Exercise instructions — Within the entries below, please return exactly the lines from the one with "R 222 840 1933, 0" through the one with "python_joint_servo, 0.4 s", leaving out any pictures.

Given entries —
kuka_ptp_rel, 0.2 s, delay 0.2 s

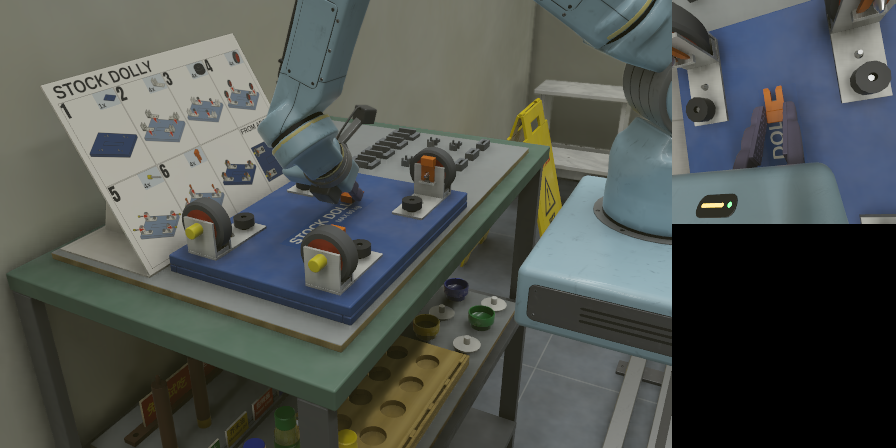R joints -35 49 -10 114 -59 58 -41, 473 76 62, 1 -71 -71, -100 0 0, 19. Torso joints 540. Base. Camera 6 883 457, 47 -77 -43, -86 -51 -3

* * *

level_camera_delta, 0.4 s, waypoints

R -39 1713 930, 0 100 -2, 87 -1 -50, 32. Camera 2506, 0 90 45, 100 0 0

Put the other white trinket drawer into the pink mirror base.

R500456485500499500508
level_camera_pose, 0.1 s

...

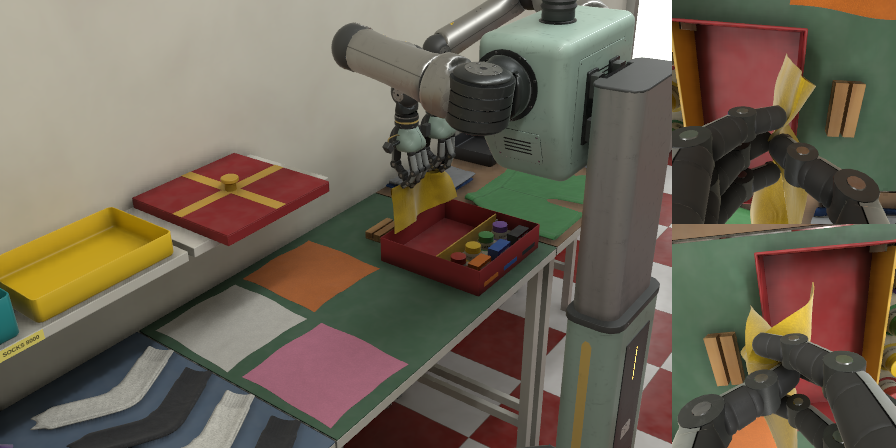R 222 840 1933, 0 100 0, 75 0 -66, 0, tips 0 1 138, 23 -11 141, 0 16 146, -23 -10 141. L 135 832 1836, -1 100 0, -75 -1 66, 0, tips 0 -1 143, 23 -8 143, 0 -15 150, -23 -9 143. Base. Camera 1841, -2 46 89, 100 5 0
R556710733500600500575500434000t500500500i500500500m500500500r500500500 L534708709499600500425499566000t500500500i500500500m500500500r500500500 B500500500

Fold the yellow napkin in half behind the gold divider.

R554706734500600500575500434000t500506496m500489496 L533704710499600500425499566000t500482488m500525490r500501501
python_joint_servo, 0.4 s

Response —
R 222 840 1933, 0 100 0, 75 0 -66, 0, tips 0 1 138, 23 -11 141, 0 16 146, -23 -10 141. L 135 832 1836, -1 100 0, -75 -1 66, 0, tips 0 -1 143, 23 -8 143, 0 -15 150, -23 -9 143. Base. Camera 1841, -2 46 89, 100 5 0
R556710733500600500575500434000t500500500i500500500m500500500r500500500 L534708709499600500425499566000t500500500i500500500m500500500r500500500 B500500500

Fold the yellow napkin in half behind the gold divider.

R554706734500600500575500434000t500506496m500489496 L533704710499600500425499566000t500482488m500525490r500501501
python_joint_servo, 0.4 s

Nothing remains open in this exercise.